I was a second year resident when I witnessed, from across a hallway, a failed resuscitation of a child hit by a car. Her image on that table—looking so much like my own young daughter—and her mother's screams haunted me for many weeks. I couldn't understand why: "She wasn't even my patient!" I told my mother in disgust. I was just there. It seems strange to me now, but in the moment, my mother's response came as a shock: "You may be a doctor now, but you are still a human being who witnessed a child die." I was still early in my training, but already it had become a fixed, unquestioned belief: a physician is absolutely invested in the care they provide, but ordinary human emotions should no longer affect them.

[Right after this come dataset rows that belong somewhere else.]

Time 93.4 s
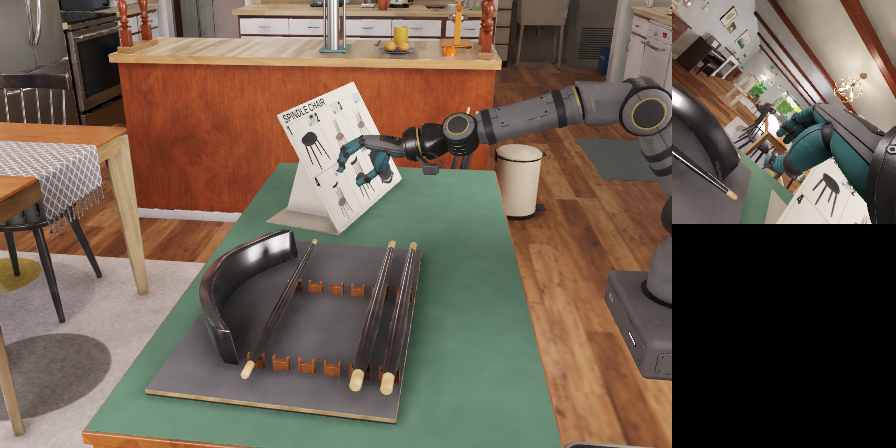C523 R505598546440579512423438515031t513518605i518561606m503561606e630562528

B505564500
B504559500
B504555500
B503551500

The idea that traumas you experience as part of your job do not "count" is widespread. I think it is likely at the core of a number of the challenges I experienced as a researcher attempting to address the traumatic stressors experienced by health care workers and first responders working during the COVID-19 pandemic. I am a VA psychiatrist working in a PTSD specialty clinic, and I run a research program focused on understanding how particular combinations of chronic and acute traumatic stressors can lead to the long-term changes we associate with PTSD. I also study how to treat, and, hopefully, prevent these changes.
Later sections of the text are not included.